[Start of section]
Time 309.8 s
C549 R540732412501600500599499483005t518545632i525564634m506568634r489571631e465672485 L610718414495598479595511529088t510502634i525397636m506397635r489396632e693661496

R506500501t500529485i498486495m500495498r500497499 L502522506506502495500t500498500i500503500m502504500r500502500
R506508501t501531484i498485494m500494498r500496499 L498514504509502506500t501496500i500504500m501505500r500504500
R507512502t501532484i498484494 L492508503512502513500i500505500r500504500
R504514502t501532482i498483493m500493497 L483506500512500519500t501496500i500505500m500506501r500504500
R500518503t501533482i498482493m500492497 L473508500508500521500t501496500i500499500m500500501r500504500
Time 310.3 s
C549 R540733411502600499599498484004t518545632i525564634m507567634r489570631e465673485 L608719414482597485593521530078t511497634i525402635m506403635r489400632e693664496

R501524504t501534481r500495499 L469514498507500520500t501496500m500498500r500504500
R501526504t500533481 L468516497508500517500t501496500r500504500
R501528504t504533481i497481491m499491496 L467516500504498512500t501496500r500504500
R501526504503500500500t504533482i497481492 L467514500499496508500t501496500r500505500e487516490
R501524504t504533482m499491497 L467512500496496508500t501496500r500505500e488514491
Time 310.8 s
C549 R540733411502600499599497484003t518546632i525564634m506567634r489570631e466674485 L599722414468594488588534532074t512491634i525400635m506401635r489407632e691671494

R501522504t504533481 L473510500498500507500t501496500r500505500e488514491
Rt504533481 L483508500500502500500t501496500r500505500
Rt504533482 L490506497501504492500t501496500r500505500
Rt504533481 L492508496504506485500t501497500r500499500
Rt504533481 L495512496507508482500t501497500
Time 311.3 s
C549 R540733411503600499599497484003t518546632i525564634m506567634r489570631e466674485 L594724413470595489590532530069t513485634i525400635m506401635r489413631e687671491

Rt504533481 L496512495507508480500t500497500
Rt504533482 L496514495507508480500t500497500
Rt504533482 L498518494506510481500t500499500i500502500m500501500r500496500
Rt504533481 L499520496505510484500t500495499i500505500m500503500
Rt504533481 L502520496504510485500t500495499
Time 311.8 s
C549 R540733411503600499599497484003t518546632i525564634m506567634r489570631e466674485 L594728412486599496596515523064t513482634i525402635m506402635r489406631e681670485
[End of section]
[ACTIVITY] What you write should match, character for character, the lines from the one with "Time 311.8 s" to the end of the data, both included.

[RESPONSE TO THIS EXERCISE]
Time 311.8 s
C549 R540733411503600499599497484003t518546632i525564634m506567634r489570631e466674485 L594728412486599496596515523064t513482634i525402635m506402635r489406631e681670485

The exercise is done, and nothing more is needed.